Nix grabbed his arm and pulled him. “Come on,” she said, and they hurried up the hill after the Greenman. However, when they got to the top of the hill and entered the forest path, the strange figure was gone.

FROM NIX’S JOURNAL

Zombies and fire

 

When some people tell stories of First Night, they say that they used fire to scare off the zoms. They say that zoms won’t cross a line of fire, that they’ll retreat from a torch. They say that if a zom catches fire, it will run away. Tom says this is wrong.

 

He says that a zom will walk through fire. He says that they are attracted to its light and movement. He says that he’s seen burning zoms walk as far as a hundred yards before the heat did so much damage to muscles and tendons that they couldn’t walk anymore.

 

And he says that when the army nuked the big cities, waves of radioactive zoms kept coming, and people sometimes died from the intense radioactivity before the zoms could bite them.

 

What ARE they?

 
40
 

“S
OMETHING’S COMING!” WHISPERED
S
ALLY
T
WO
-K
NIVES.

 

Tom Imura got quickly to his feet, his fingers curled around the handle of his sword. They were huddled together under the eaves of an olive tree that grew amid a cluster of tall boulders. As he crept to the edge of the largest boulder, Tom heard the soft hiss of Sally drawing one of her knives. He tuned that out and focused on the darkened woods beyond. Before setting up their temporary camp, Tom had gathered armloads of frail twigs and scattered them along any likely path of approach. The snap of a twig had brought them both to full alertness.

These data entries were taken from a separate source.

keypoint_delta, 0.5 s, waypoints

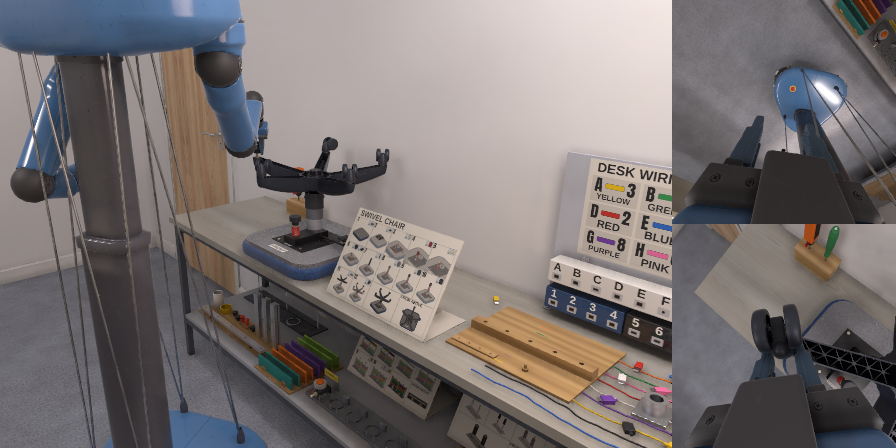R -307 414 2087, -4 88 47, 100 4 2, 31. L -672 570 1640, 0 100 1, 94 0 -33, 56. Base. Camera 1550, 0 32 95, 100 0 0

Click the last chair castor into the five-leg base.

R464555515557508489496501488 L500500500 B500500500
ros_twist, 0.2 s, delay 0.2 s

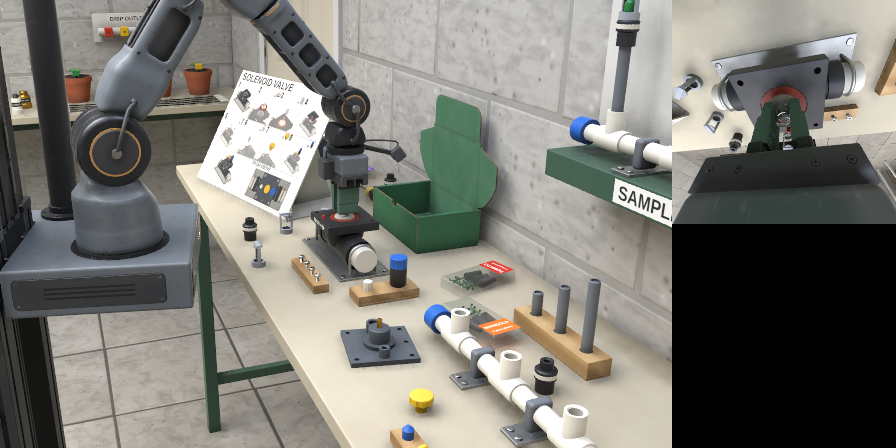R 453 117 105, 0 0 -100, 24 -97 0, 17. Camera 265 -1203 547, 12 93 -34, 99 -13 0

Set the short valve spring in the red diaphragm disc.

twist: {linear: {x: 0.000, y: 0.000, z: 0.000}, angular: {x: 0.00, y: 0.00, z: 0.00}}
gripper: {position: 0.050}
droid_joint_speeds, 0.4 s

There was a second snap. And a third. Whoever was out there didn’t care about making sound. In this world that meant one of two things. Either the person was traveling with a party that was so heavily armed that he had no fear of attracting the attention of the living dead; or they were the living dead. Tom edged farther out and let himself go still, becoming part of the rock, the shadows, and the forest. He had reluctantly accepted some of Sally’s cadaverine only because it would have been virtually impossible to get her up into a tree for
the night. With one injured arm and a bad stab wound, Sally would be lucky if she could walk. Forget climbing.